Sunday, March 10, 2013

Secret courts: Tom McNally in Wonderland

The Liberal Democrat leadership does not seem to have made much of an attempt to defend secret courts. Alex's Archives covers Nick Clegg's performance at his question and answer session in Brighton:
we saw pretty much every tool deployed from the box marked “evasion tactics for politicians who don’t wish to engage”.
In the secret courts vote itself, Tom McNally seems to have acted as the voice of the party establishment.

According to the Guardian:
McNally, a justice minister, indicated he was unlikely to lead a rebellion but would instead seek further concessions. He said it was to the credit of the party that it was so troubled by the issue of secret courts, but said the bill's critics lived in an Alice in Wonderland world.
This argument that party leaders and ministers have a unique connection with reality, while activists are by nature unworldly, has always seemed strange to me. Surely it is activists, with their jobs, mortgages and journeys to work who understand how most voters live?

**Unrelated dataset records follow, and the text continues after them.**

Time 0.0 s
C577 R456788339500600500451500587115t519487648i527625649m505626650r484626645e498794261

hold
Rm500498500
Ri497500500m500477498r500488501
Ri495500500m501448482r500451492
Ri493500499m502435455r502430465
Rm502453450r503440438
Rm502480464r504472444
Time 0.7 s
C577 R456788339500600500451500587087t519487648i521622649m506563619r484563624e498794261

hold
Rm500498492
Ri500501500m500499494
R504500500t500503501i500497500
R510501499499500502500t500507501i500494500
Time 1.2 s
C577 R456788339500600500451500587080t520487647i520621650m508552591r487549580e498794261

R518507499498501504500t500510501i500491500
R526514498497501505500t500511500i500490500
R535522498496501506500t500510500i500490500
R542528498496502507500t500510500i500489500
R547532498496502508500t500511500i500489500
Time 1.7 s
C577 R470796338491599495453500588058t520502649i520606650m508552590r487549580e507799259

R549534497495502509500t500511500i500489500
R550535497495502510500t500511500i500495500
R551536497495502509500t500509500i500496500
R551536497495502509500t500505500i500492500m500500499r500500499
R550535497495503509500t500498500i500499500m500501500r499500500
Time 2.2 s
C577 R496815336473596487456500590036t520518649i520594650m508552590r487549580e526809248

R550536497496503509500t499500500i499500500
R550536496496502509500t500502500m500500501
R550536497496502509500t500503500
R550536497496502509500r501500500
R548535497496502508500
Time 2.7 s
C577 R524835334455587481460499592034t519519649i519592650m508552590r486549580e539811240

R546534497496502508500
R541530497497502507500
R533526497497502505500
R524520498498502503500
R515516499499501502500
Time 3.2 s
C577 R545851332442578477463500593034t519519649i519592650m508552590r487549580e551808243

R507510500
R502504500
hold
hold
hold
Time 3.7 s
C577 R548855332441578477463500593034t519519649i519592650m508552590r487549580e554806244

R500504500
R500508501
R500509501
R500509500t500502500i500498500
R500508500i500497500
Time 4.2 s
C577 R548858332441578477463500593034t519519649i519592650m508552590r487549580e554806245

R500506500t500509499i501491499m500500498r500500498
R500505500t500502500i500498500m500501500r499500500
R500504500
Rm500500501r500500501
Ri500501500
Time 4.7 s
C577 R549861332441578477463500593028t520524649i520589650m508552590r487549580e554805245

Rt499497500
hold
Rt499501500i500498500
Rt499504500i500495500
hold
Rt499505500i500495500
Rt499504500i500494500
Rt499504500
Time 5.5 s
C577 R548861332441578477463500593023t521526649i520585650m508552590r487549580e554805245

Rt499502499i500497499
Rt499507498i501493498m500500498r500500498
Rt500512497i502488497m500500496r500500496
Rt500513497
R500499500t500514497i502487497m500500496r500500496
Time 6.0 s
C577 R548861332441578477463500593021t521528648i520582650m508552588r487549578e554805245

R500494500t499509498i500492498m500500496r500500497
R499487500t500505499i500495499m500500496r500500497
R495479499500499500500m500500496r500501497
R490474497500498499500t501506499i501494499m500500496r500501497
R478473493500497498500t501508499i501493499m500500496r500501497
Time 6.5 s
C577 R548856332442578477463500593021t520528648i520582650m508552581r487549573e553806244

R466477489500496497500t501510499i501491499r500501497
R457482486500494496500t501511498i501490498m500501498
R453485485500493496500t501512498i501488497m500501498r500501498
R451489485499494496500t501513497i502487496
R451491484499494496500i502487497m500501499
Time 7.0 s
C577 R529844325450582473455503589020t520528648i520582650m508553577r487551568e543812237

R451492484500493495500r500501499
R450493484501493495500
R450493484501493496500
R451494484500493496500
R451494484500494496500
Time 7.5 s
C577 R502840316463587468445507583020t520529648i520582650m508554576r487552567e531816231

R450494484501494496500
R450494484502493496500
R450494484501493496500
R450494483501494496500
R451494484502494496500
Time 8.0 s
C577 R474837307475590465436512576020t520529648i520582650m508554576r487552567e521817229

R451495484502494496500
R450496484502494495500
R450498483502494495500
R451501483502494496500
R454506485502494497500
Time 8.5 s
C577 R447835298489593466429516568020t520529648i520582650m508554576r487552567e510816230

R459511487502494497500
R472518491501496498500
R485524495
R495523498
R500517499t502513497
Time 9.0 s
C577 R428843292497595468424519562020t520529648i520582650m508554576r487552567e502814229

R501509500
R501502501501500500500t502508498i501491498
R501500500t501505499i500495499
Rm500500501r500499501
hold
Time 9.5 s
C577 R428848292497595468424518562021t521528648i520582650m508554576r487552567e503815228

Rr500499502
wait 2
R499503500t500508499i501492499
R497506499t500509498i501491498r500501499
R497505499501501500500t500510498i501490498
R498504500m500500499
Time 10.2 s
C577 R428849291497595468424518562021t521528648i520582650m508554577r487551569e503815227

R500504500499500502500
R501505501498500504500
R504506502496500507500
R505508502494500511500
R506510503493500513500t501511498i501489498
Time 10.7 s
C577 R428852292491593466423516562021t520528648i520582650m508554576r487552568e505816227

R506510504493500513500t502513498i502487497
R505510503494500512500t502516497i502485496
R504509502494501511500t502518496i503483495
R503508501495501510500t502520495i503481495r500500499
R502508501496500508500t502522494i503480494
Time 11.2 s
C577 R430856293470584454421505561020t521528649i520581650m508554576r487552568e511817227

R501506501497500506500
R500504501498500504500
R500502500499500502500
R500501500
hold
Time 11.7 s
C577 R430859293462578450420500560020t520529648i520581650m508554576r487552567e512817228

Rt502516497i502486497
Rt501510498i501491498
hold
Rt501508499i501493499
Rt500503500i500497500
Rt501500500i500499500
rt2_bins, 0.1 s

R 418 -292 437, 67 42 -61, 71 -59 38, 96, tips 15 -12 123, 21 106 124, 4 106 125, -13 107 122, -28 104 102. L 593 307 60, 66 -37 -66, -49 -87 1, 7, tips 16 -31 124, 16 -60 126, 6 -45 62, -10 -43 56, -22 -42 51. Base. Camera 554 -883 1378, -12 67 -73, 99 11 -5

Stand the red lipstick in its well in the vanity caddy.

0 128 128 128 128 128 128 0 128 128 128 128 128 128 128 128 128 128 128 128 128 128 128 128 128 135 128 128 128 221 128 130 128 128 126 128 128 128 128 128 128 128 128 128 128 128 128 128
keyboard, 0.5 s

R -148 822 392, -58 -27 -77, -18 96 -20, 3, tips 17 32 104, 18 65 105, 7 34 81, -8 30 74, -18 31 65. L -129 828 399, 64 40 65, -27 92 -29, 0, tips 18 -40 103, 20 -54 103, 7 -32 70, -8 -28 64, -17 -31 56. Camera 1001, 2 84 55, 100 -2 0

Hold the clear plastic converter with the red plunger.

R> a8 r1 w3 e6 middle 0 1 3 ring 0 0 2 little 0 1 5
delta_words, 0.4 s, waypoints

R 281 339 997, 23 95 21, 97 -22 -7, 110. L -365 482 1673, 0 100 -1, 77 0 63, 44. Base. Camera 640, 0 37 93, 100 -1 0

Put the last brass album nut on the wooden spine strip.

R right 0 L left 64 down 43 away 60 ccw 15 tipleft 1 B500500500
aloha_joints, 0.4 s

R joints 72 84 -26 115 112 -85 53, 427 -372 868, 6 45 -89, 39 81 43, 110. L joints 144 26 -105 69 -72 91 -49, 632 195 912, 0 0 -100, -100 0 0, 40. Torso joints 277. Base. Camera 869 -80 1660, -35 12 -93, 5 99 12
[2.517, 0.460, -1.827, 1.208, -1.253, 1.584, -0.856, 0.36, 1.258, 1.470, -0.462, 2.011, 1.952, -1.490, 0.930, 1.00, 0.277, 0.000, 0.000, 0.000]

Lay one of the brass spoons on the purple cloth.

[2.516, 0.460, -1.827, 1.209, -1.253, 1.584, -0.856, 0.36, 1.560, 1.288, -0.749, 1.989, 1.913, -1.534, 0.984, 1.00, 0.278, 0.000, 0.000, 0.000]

And I don't recall any Lib Dem grandees insulting party members when they were asking them to go to Eastleigh or donate money a fortnight ago.

But the parallel with Alice in Wonderland is useful here:
"Let the jury consider their verdict," the King said, for about the twentieth time that day. 
"No, no!" said the Queen. "Sentence first - verdict afterwards." 
"Stuff and nonsense!" said Alice loudly. "The idea of having the sentence first!" 
"Hold your tongue!" said the Queen, turning purple. 
"I won't!" said Alice. 
"Off with her head!" the Queen shouted at the top of her voice.
"Sentence first - verdict afterwards" may well be what we get from secret courts. Take this BBC News report from 2006 (thanks to Love and Garbage on Twitter for the link):
A judge has criticised the Home Office over contradictory MI5 intelligence in secret hearings involving two terrorism suspects, it has emerged. 
The error came to light only because one barrister acted in both Special Immigration Appeals Commission cases. 
Mr Justice Newman said the "administration of justice" had been put at risk in the cases of Algerian Abu Doha and a suspect known as MK.
If anyone has been taking tea with the Mad Hatter, it is Tom McNally himself.